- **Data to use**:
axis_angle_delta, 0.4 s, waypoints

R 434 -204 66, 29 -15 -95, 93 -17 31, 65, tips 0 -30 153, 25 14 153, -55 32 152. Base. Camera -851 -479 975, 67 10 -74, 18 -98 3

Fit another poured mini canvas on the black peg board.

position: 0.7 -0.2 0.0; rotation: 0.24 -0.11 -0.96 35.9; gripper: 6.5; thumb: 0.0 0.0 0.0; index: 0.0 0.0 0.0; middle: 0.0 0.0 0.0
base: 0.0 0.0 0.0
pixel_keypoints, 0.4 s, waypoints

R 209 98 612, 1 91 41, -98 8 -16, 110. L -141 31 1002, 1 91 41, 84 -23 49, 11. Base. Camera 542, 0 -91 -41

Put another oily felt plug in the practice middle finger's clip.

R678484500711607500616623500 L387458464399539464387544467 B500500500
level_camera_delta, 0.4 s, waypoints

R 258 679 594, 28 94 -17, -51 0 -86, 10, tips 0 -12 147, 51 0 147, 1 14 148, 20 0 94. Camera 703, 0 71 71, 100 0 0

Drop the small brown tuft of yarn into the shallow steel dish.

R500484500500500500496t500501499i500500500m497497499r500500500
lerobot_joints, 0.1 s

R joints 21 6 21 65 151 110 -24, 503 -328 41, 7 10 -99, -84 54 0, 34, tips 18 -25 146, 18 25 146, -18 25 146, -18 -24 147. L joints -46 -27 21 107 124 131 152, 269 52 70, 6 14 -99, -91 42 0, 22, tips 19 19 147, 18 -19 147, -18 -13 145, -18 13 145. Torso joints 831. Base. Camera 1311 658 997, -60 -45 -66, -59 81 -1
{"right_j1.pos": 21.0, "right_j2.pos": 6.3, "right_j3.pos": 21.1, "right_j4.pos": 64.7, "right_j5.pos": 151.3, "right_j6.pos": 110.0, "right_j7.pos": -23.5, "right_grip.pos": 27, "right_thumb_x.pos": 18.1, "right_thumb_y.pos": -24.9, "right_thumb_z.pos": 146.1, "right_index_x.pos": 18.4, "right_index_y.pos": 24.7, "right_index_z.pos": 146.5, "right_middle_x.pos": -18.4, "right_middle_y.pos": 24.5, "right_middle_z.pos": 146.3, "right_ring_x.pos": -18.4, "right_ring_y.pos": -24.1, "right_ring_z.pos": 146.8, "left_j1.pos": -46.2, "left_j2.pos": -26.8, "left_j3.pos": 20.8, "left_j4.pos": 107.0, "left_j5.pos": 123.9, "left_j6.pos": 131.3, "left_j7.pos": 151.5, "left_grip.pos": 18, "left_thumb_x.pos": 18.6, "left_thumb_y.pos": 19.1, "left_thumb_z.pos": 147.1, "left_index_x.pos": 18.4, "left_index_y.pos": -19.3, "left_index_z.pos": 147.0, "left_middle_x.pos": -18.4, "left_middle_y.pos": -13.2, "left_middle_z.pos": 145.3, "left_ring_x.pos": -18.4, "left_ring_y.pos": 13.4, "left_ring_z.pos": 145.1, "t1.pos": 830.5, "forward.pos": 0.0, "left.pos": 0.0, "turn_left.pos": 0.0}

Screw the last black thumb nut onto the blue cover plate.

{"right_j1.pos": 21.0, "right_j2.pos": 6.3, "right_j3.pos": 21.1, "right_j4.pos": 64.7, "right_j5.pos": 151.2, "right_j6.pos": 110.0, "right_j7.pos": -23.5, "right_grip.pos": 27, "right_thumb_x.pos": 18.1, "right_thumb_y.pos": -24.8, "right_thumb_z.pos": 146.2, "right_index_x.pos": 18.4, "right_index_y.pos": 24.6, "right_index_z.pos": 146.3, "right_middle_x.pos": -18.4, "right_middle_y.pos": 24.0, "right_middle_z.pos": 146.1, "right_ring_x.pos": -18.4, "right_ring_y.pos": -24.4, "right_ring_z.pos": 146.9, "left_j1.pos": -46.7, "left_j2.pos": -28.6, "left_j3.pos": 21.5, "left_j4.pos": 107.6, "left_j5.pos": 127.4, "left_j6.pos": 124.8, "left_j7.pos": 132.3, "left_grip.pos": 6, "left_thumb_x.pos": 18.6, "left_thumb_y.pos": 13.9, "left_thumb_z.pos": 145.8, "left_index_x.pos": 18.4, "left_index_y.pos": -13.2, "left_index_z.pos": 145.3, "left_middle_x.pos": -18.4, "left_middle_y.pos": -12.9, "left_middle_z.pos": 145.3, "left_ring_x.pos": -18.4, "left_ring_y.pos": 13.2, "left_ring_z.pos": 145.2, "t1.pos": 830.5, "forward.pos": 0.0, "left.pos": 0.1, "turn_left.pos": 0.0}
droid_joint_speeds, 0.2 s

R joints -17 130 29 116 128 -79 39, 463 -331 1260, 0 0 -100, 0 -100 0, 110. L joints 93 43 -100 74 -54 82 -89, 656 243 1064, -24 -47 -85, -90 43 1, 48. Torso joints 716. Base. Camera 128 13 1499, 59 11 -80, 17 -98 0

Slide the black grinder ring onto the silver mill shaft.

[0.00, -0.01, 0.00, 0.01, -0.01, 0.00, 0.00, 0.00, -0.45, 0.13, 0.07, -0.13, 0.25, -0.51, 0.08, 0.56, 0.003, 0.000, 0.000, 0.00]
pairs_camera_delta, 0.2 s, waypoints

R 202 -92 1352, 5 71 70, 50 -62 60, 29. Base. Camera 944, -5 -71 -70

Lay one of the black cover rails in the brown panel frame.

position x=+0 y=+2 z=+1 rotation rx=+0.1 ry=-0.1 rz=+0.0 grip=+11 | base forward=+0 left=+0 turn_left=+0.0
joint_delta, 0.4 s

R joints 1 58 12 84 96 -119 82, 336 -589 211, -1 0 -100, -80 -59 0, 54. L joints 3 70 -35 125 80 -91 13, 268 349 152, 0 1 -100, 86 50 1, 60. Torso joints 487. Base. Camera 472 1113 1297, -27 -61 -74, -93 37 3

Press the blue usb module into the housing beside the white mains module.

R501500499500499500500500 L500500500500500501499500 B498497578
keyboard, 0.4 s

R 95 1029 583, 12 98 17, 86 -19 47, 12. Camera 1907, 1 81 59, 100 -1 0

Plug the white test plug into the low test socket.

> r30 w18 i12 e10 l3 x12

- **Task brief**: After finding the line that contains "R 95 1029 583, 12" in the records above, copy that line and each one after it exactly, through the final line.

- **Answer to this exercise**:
R 95 1029 583, 12 98 17, 86 -19 47, 12. Camera 1907, 1 81 59, 100 -1 0

Plug the white test plug into the low test socket.

> r30 w18 i12 e10 l3 x12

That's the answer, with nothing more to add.